If you have concerns about specific AI uses at OO, and any ideas on how to solve these, please bring them up to your Director, a member of the Top Trio, or Flynn. These conversations are worth having.
What to do when Claude is down 😅
It happens. Claude goes glitchy, the API times out, or the whole service is down. Here's your troubleshooting flow:
- Refresh the page. A lot of Claude weirdness resolves itself.
- Check status.anthropic.com. If there's an active incident, you'll see it there.
- Try ChatGPT as a backup for non-brand-voice work (formulas, summaries, general research). Don't use it for client-facing copy because it doesn't have the Communication Codexes.
- If the task requires brand voice or a client Claude Project, wait for Claude to come back. It usually doesn't take long.
- If everything's truly broken and you have a deadline: do the task manually. You know how. You were doing it before AI existed.

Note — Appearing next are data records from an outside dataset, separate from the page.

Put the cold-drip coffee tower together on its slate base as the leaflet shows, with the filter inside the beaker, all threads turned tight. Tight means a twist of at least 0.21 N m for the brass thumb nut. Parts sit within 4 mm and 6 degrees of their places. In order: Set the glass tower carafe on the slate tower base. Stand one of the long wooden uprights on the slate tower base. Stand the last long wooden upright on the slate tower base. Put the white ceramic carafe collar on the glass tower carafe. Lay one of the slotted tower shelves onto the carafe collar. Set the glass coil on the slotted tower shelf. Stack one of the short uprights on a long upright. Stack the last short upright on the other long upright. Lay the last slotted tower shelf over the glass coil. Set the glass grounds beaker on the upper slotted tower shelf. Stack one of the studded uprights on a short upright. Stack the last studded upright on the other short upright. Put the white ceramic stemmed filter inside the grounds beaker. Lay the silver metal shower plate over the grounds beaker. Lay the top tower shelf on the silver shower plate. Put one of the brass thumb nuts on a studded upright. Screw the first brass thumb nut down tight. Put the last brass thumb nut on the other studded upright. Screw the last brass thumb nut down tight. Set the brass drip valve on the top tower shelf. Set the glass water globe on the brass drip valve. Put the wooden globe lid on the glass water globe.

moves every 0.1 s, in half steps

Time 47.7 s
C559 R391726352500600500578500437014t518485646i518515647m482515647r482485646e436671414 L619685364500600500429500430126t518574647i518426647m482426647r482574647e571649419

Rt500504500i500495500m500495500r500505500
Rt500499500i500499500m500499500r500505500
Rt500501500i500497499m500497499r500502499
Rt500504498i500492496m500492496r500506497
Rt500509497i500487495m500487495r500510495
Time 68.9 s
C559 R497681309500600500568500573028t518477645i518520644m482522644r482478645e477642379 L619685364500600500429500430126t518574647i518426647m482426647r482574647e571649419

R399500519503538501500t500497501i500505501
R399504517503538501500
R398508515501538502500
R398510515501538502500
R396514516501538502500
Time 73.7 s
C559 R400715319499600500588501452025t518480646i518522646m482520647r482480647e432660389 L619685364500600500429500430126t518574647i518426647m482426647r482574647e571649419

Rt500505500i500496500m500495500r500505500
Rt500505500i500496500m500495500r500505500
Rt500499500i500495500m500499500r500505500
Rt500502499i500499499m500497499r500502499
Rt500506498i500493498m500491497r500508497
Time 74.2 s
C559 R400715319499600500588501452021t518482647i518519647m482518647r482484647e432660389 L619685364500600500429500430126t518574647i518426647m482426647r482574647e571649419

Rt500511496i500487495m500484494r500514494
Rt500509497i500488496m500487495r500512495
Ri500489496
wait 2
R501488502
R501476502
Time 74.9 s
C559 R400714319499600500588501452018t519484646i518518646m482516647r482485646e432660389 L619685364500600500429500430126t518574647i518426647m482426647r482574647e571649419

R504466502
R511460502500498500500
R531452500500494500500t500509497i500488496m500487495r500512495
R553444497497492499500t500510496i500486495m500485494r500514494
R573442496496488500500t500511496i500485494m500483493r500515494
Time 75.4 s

🛠️ Post in #ai-and-automations on Slack if Claude is down and you're blocked. Someone on the team usually knows what's going on and can help you find a workaround.
Try it yourself
Open the Using (and not Using) AI Notion page and read through the full policy. Then, using the four-tier framework above, write down:
- One specific task from your last week of work that probably belongs in the "Must use" tier — name the task, and name the tool you'll use for it next time.
- One specific thing you've used AI for recently that might actually belong in the "Use cautiously" or "Do not use" tier for one of your clients — name the client and the task.
No wrong answers. This is just for you to think through.
We suggest you bookmark this Notion page in Chrome for future reference, if you find it helpful!
Common mistakes to avoid
- Treating AI output as final. Claude's first draft is a starting point. Read it. Edit it. Own it.
- Putting client PII into free-tier tools. Always check which Claude account you're logged into before pasting anything sensitive.
- Using AI as a knowledge source for facts you can't verify. Claude will confidently make things up. Use it for drafts and structure, not as a reference for claims.
- Skipping the note-taker permission ask. It's a small thing that makes a big difference to the people in the room.